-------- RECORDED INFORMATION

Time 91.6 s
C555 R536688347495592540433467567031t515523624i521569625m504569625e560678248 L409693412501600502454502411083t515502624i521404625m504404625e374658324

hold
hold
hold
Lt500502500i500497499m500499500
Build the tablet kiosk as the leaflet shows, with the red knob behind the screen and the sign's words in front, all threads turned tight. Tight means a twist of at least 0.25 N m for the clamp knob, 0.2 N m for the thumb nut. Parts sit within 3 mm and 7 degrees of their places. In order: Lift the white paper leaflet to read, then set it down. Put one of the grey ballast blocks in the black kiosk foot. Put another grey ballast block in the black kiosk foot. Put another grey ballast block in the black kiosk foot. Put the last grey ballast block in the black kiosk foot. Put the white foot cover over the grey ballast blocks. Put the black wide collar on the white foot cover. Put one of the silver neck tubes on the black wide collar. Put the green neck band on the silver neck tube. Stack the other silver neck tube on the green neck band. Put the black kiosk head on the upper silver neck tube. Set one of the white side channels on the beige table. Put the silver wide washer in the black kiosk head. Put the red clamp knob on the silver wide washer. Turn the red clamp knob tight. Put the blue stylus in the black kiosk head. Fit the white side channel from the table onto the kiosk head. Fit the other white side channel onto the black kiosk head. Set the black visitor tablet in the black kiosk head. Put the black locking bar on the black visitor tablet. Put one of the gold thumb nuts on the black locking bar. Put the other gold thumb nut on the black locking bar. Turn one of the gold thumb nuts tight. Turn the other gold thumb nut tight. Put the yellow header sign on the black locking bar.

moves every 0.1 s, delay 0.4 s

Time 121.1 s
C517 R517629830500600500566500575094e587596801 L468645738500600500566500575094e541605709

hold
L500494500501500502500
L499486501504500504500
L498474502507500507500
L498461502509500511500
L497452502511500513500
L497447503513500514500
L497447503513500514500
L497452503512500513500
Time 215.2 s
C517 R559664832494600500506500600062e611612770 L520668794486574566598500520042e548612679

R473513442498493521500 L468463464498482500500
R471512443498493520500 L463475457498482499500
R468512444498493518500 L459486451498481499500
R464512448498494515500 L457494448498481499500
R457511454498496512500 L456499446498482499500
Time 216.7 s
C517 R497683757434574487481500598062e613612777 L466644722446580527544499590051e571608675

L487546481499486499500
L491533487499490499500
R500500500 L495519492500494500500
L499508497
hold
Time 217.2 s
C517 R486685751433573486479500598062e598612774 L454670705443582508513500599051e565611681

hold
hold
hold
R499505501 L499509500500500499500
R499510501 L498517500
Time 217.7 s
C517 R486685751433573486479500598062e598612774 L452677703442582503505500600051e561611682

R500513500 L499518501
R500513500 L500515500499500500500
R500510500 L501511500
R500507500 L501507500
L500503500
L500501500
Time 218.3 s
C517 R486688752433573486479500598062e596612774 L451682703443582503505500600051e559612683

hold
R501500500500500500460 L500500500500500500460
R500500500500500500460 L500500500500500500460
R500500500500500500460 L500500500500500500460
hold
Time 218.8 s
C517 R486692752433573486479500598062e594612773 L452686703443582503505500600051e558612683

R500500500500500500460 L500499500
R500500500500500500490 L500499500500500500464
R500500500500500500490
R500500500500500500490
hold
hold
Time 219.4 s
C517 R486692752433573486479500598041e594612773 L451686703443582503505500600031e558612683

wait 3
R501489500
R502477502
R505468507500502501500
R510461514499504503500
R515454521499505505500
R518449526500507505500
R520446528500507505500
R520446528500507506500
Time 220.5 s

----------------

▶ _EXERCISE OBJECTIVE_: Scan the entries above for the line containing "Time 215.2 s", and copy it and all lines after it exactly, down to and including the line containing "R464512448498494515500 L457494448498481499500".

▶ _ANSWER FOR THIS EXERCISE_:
Time 215.2 s
C517 R559664832494600500506500600062e611612770 L520668794486574566598500520042e548612679

R473513442498493521500 L468463464498482500500
R471512443498493520500 L463475457498482499500
R468512444498493518500 L459486451498481499500
R464512448498494515500 L457494448498481499500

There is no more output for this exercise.